Hypoxic fetuses show no accelerations and variabilities, suggesting poor oxygenation in fetal CNS and myocardium. Clinically, FHR accelerations and variabilities recorded on FHR tracings represent ventricular rate, controlled by atrial signals, which transmitted from well‐oxygenated CNS to SA node and AV node. In case of heart block, the ventricles beat independently without influence of CNS, in spite of good oxygenation, resulting in false interpretation of FHR tracings to have hypoxia.Fetal heart block causes bradycardia, usually thought to be a sign of non‐reassuring fetal heart rate (FHR) pattern. It is believed that FHR tracings cannot be reliably interpreted, leading to unnecessary cesarean section, though fetal status is reassuring and it can well tolerate labor course and vaginal delivery. As an antepartum testing, non‐stress test (NST) is commonly used to reassure fetal status among fetuses at high risk of asphyxia. Reactive tests based on at least 2 accelerations (> 15 bpm, >15 s) in 20 min indicate fetal reassuring (well‐oxygenated). Theoretically, in fetuses with heart block, FHR accelerations cannot be expressed and falsely interpreted as non‐reassuring fetal well‐being. In practice, obstetricians, therefore, prefer to use other modalities of antepartum testing in cases of heart block such as biophysical profile. However, we hypothesize that among reassuring fetuses with second‐degree heart block (SHB), FHR accelerations should be preserved and NST is still effective, since the ventricular accelerations are dependent on atrial accelerations, which can be passed through AV nodes to the ventricles while those with complete heart block (CHB) cannot. Likewise, as an intrapartum testing, FHR variability is an important component used to reassure fetal status among fetuses at high risk. Normal FHR variability indicates fetal reassuring status. In fetuses with heart block, FHR variability may not be expressed and falsely interpreted as non‐reassuring fetal well‐being, often leading to unnecessary cesarean section. The study on intrapartum FHR monitoring in cases of congenital heart block is very rare.

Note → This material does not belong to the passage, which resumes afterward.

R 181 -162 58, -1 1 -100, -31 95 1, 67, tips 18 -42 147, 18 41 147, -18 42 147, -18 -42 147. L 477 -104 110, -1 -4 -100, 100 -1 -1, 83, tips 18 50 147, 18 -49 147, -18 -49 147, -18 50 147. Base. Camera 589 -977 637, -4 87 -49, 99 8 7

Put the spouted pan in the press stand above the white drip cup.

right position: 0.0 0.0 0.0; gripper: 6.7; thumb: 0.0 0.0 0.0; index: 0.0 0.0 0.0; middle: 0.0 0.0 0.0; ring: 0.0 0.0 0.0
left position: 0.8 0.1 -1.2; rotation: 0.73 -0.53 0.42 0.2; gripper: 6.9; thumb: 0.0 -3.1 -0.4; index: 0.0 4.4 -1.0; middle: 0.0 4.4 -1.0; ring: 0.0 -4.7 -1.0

Nevertheless, we believe that among reassuring fetuses with SHB, FHR variability should be preserved and intrapartum FHR monitoring is still effective, since the ventricular variability is depending on atrial variability, which can be passed through AV nodes to the ventricles while those with CHB cannot. The objective of the series is to determine whether antepartum NST and intrapartum FHR tracings in fetuses with heart block are reliable or not.
CASE PRESENTATION
This case series was carried out with ethical approval by the Institutional Review Boards (IRB; Faculty of Medicine, Chiang Mai University) and the patients provided written informed consent.
Case 1
A 24‐year‐old pregnant woman, G1 P0, was referred to our hospital at 34 weeks of gestation due to fetal bradycardia. Her antenatal care record revealed normal FHR and was categorized as low‐risk pregnancy. Obstetric history and physical examination showed otherwise normal. Fetal bradycardia (FHR 60–85 bpm) was persistently detected by Doppler device. Fetal echocardiography showed normally structural heart with SHB (A:V ratio 2:1) as presented in Figure 1A. Fetal biometry and growth were within normal limits. Laboratory for standard antenatal care was unremarkable. Anti‐Ro and anti‐La antibodies were negative. Dexamethasone was prescribed for management of SHB. Serial ultrasound showed the same over 2 weeks of close follow‐up. Interestingly, on antepartum surveillance, the fetus had normal biophysical profile (BPP) scores and reactive NST, typical accelerations in spite of bradycardia, as presented in Figure 1B. At 37+2 weeks of gestation, she had spontaneous labor and was admitted to the labor room. Intrapartum monitoring revealed fetal bradycardia (70 bpm) with normal FHR variability and sporadic accelerations. She had normal labor course and normal vaginal delivery, giving birth to a female newborn with birthweight of 2640 g, no gross structural anomaly, and Apgar score 8 at 5 min (heart rate less than 100). Though the newborn had normal course of neonatal life, she finally needed permanent pacemaker.
FIGURE 1
Case 1; Second‐degree heart block: A) M‐mode shows atrial (a) to ventricular rate (v) ratio 2:1 (144:72); B) NST shows fetal bradycardia with baseline of 70 bpm, normal baseline variability, spontaneous accelerations and acceleration provoked by acoustic stimulation (red arrow head)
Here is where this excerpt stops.